I was recently reading that food trade groups are pushing for early access to a vaccine, once it is developed and made available to the public, even though a vaccine is still likely at least months away from being ready, possibly longer. In the meantime, I think it would be a great idea for our industry to lobby for the same kind of early access – particularly since drivers were considered essential workers at the height of the pandemic in the city and proved that they are indeed essential.
No More Optical
I’m sad to say that the “optical benefit” that has been offered to member-drivers of The New York Black Car Fund will no longer be available, which means no more free eye exams and glasses. The Fund is always looking for new ways to help drivers, but not enough of them participated in the program. I would encourage all Black Car drivers to take a closer look at all of the benefits available at no charge to them, along with the discounts afforded to them… and use them. That’s what they are there for, but some of them can end up being shelved if people don’t participate.

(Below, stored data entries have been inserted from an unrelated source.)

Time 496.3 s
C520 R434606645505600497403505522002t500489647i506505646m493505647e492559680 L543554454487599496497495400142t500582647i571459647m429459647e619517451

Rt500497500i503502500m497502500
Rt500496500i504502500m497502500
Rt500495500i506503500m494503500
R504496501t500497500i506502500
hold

This obviously has nothing to do with the Workers’ Compensation benefits the Fund provides. Those are set in stone, but when The Fund offers additional benefits at no additional cost, it saddens me when drivers don’t take full advantage of them. There truly is nothing else like The Fund anywhere, for Independent Contractor drivers.
Before I sign off, I want to encourage ALL TLC-regulated drivers to remain vigilant about cleaning and safety protocols as NYC continues to open in phases. FHVs and Taxis are being hailed by experts as the safest form of transport – but the public needs to feel confident that every imaginable precaution is being taken seriously, if we want to see the industry bounce back in a significant way any time soon.